Let's say our support set and query set have images. Before feeding this raw image to the embedding function, first, we will extract the features from the image using a convolutional network and then we feed the extracted features of the support set and query set to the embedding functions of g and f respectively.

So, we will define a function called image_encoder, which is used for encoding features from the image. We use a four-layered convolutional network with a max pooling operation as our image encoder:


def image_encoder(self, image):

with slim.arg_scope([slim.conv2d], num_outputs=64, kernel_size=3, normalizer_fn=slim.batch_norm):
#conv1
net = slim.conv2d(image)
net = slim.max_pool2d(net, [2, 2])

#conv2
net = slim.conv2d(net)
net = slim.max_pool2d(net, [2, 2])

#conv3
net = slim.conv2d(net)
net = slim.max_pool2d(net, [2, 2])

#conv4
net = slim.conv2d(net)
net = slim.max_pool2d(net, [2, 2])

return tf.reshape(net, [-1, 1 * 1 * 64])

Now we define our embedding functions; we have already seen how the embedding functions, f and g, are defined in the Embedding function section. So, we can define them directly as follows:

#embedding function for extracting support set embeddings
def g(self, x_i):

forward_cell = rnn.BasicLSTMCell(32)
backward_cell = rnn.BasicLSTMCell(32)
outputs, state_forward, state_backward = rnn.static_bidirectional_rnn(forward_cell, backward_cell, x_i, dtype=tf.float32)

return tf.add(tf.stack(x_i), tf.stack(outputs))

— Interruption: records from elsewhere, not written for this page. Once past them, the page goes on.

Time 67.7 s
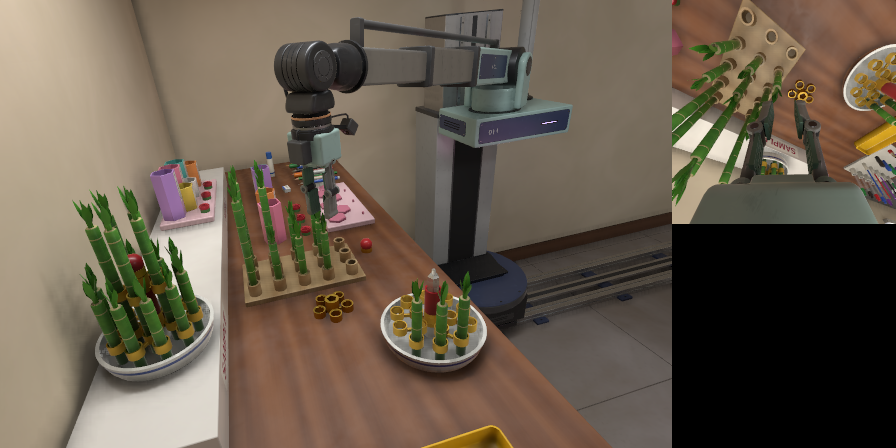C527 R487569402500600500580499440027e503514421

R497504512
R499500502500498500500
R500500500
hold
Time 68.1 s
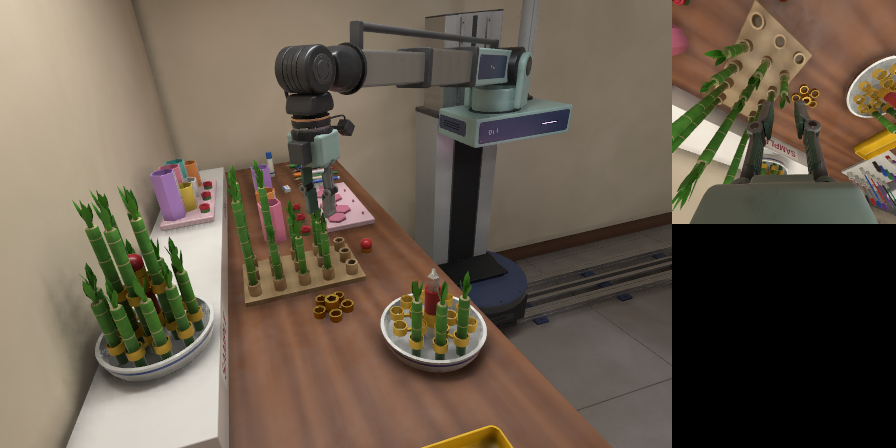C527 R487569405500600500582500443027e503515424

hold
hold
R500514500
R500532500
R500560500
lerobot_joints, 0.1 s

#embedding function for extracting query set embeddings
def f(self, XHat, g_embedding):
cell = rnn.BasicLSTMCell(64)
prev_state = cell.zero_state(self.batch_size, tf.float32)

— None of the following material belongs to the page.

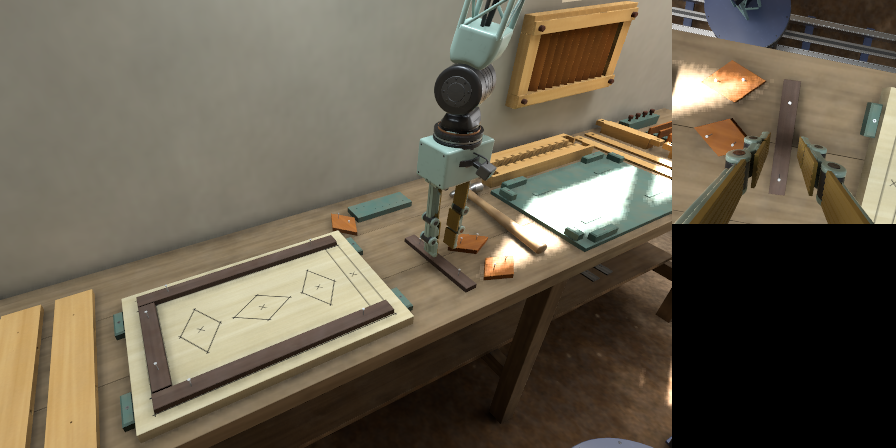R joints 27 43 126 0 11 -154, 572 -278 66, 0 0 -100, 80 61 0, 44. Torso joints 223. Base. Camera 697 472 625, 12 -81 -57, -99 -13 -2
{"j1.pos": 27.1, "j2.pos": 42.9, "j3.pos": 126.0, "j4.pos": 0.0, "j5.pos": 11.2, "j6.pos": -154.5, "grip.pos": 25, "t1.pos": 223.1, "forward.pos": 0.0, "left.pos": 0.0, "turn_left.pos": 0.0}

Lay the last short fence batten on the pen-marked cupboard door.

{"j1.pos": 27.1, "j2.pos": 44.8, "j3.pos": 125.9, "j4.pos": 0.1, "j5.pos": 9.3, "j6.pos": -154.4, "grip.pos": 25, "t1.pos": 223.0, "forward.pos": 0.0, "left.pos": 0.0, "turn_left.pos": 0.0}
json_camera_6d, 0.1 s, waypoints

for step in xrange(self.processing_steps):
output, state = cell(XHat, prev_state)

h_k = tf.add(output, XHat)

content_based_attention = tf.nn.softmax(tf.multiply(prev_state[1], g_embedding))

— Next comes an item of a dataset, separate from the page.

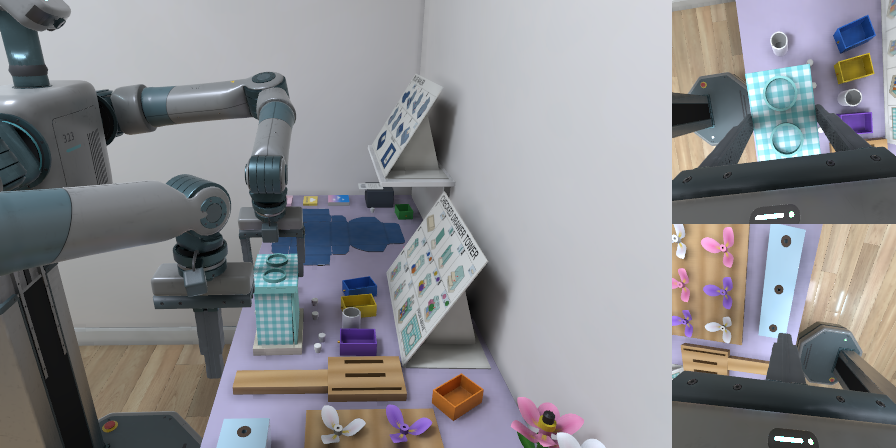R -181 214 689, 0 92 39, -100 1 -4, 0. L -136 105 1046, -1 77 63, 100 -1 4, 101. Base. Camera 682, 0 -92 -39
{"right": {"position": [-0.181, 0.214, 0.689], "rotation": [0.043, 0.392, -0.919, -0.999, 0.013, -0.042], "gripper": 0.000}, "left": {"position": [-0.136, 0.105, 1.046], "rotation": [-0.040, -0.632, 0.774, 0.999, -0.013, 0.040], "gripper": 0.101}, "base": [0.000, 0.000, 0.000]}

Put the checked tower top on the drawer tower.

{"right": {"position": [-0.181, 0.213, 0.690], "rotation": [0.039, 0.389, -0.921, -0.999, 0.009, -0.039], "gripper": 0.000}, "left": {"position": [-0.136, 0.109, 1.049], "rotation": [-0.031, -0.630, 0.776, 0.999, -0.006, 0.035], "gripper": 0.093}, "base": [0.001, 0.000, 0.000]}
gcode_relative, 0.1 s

r_k = tf.reduce_sum(tf.multiply(content_based_attention, g_embedding), axis=0)

prev_state = rnn.LSTMStateTuple(state[0], tf.add(h_k, r_k))

return output

Now, we define a function called cosine_similarity for learning the cosine similarity between support set and query set embeddings:

    def cosine_similarity(self, target, support_set):
target_normed = target
sup_similarity = []
for i in tf.unstack(support_set):
i_normed = tf.nn.l2_normalize(i, 1)
similarity = tf.matmul(tf.expand_dims(target_normed, 1), tf.expand_dims(i_normed, 2))
sup_similarity.append(similarity)

return tf.squeeze(tf.stack(sup_similarity, axis=1))

Finally, we use a function called train to perform our training operation—let's see this step by step:

 def train(self, support_set_image, support_set_label, query_image):  

First, we encode the features of support set images using our image encoder:

    support_set_image_encoded = [self.image_encoder(i) for i in tf.unstack(support_set_image, axis=1)]

Then, we will also encode the features of query set images using the image encoder:

    query_image_encoded = self.image_encoder(query_image)

Next, we will learn the embeddings of our support set using our embedding function, :

     g_embedding = self.g(support_set_image_encoded) 

Similarly, we will also learn the embeddings of our query set using our embedding function, f:

    f_embedding = self.f(query_image_encoded, g_embedding) 

Now, we calculate cosine_similarity between both of these embeddings:

    embeddings_similarity = self.cosine_similarity(f_embedding, g_embedding) 

Then, we perform softmax attention over this similarity:

    attention = tf.nn.softmax(embeddings_similarity)

We predict a query set label by multiplying our attention matrix with one-hot encoded support set labels:

    y_hat = tf.matmul(tf.expand_dims(attention, 1), tf.one_hot(support_set_label, self.n_way))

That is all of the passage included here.